The efficient algorithm needs to be done and proved for the best solution for the given problem:
User inputs: (#) Size of the NxN Grid. (N); (#) No. of Paths: Z; (#) Source and Destination Coordinates of each of the individual Z paths.
Given: (#) Each path comprises of the cells which are ADJACENT to each other and NOT diagonal. (#) Time taken to cross each cell is EQUAL and is an unit time. (#) Travelling starts from the respective source coordinates of each path in the grid SIMULTANEOUSLY. (#) Paths may intersect, BUT after say 'x'th unit time no two paths must intersect in one particular cell at a time.

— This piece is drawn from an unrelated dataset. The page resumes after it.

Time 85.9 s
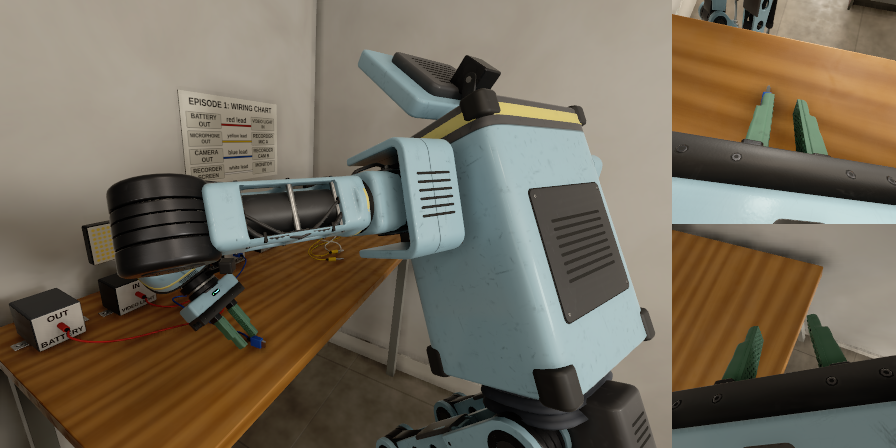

If such case arises, then one of the paths need to bypass into a new path taking alternate adjacent cell just before the clashing cell.
Output: Z no. of paths which are SHORTEST possible without clash.
[Say there are two paths (Z=2), say X to Y and W to Z. While travelling, both X and W start simultaneously from their respective source coordinates, going to their respective destinations Y and Z such that they should take the SHORTEST possible path, AND after 'x'th unit time, they must not CLASH (when both the paths have traveled exactly (x-1) no. of cells and clashing into the 'x'th cell) into one single cell. If that happens, one of the path needs to be bypassed towards its destination keeping in mind without clash, shortest possible path. And this has to be implemented for Z no. of lines starting simultaneously in the grid.]